To understand this logic, let’s look back at the key milestones that the AI industry has passed in the past two years.

It can be said that in the past few years, the two most important 0-to-1 groundbreaking advancements in the AI industry were both brought about by large model companies from the U.S., represented by OpenAI. OpenAI first proved to the world that using computational breakthroughs to pre-train data and build generative neural networks is an effective path to creating intelligence, demonstrated by the success of GPT. As a result, from the release of ChatGPT at the end of 2022, a series of pre-trained large models emerged.

But by the second half of 2024, when people were complaining that “pre-training has hit a wall” and “GPT-5 has not been released”, the reality was that pre-trained foundational large models struggled with complex problems, and the marginal improvements were limited. The second major breakthrough brought by OpenAI was to usher in the global AI industry into the era of reasoning models and reveal to the world that “the core secret of o1 is reinforcement learning”, providing the framework for post-training reasoning models with thinking chains.

At this point, the paths and frameworks for both pre-trained large models with fast (surface) thinking capabilities and reasoning large models with slow (deep) thinking abilities were clearly delineated. However, due to the high computational costs, actual usage rates are low. It is reported that by the end of 2024, the usage rate of o1 among ChatGPT users was less than 5%. The most important reason is the high technical cost—o-series pricing is expensive, requiring $200/month to support computational needs.

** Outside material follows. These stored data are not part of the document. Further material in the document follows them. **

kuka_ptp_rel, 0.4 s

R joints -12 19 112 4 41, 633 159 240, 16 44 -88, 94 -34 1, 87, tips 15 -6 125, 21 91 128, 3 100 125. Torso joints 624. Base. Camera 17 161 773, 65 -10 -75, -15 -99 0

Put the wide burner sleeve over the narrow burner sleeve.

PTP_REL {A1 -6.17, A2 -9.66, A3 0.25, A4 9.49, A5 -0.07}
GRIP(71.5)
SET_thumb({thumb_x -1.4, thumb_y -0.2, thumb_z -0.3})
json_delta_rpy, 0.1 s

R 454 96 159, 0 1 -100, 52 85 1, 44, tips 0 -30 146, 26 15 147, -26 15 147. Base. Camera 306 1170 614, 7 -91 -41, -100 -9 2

Thus, at this stage, the area with the most potential as a low-hanging fruit in the AI industry is actually the ability to dramatically increase efficiency “from 1 to 10” through engineering capabilities, thus promoting the widespread application of AI technology. U.S. companies, which have long benefited from advanced chips, have developed a reliance on “brute force to make miracles”, underestimating the value of efficiency improvements. However, in the context of limited computational power, Chinese AI companies are forced to prioritize the effective use of computational power as a necessary path for development. DeepSeek, with its strong engineering innovation capabilities, has taken this up. DeepSeek’s rise can be seen as “happening at the right time.” Its success is not accidental, but reflects the AI revolution heading into a phase where engineering innovation can reap the low-hanging fruit.

04 | What does DeepSeek’s innovative capability represent?

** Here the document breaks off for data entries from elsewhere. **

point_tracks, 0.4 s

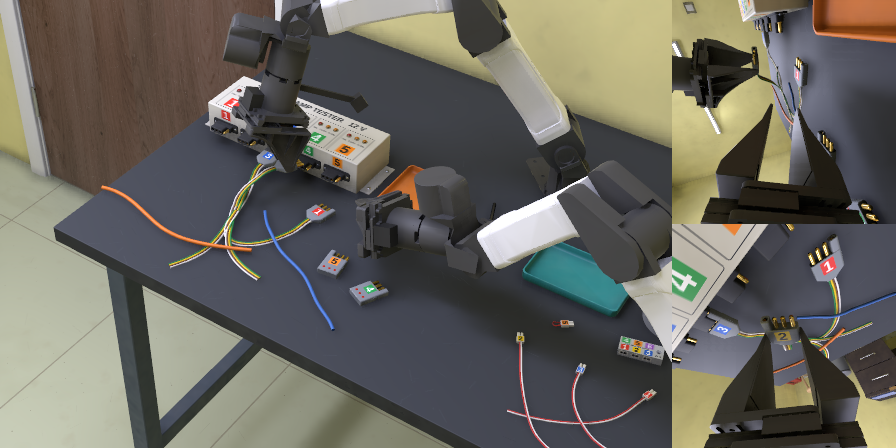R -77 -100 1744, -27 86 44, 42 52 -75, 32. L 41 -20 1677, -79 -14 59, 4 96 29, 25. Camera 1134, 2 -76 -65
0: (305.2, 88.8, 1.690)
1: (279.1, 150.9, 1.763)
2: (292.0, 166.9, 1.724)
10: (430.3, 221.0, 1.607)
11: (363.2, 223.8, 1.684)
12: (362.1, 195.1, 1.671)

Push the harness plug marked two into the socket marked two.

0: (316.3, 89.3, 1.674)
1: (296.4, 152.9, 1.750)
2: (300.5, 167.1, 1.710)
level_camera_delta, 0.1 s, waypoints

The success of DeepSeek is a strong indicator that Chinese-style engineering innovation can shape the entire AI industry. The deep engineering capabilities accumulated by Chinese companies in the manufacturing sector will also usher in a rapid golden phase in AI model research, development, and application.

While engineering innovation may not be as dazzling as 0-to-1 innovation, its impact on the industry is disruptive. DeepSeek’s outstanding performance demonstrates this potential. In fact, from chip efficiency, large model efficiency, the efficiency of combining large models with cloud computing, to the efficiency of AI industry application implementation, engineering innovation holds vast potential for upgrading effectiveness at every stage, thereby changing the scope for AI capabilities and product experiences. Chinese companies, with their manufacturing expertise, often possess the engineering innovation capabilities to excel in this field.

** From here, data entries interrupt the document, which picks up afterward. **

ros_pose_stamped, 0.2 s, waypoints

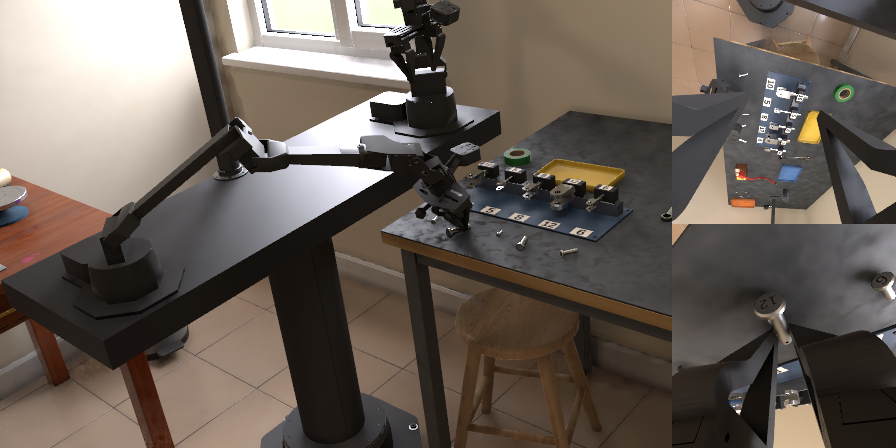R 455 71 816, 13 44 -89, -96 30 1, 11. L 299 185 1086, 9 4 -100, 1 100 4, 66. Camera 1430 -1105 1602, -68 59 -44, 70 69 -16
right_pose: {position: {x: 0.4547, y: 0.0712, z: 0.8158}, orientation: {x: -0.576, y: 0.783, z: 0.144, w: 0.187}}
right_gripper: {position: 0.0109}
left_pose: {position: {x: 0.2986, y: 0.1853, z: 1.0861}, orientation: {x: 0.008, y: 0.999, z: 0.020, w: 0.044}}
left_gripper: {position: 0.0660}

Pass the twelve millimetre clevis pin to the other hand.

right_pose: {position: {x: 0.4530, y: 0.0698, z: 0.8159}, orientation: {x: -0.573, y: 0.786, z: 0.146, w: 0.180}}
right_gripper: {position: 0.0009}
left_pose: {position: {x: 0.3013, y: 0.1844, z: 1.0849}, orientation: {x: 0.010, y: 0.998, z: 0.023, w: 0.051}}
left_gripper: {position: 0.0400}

In this process, recognizing the immense value of engineering innovation and possessing an innovative mindset is a critical starting point. As DeepSeek’s founder Liang Wenfeng observed that “The cost of innovation is certainly not low, and the past inertia of ‘borrowing’ ideas is also related to our national conditions. But now, look at the scale of China’s economy, and the profits of big firms like ByteDance and Tencent — they are not low globally. What we lack for innovation is definitely not capital, but confidence and the knowledge of how to organize high-density talent to achieve effective innovation.”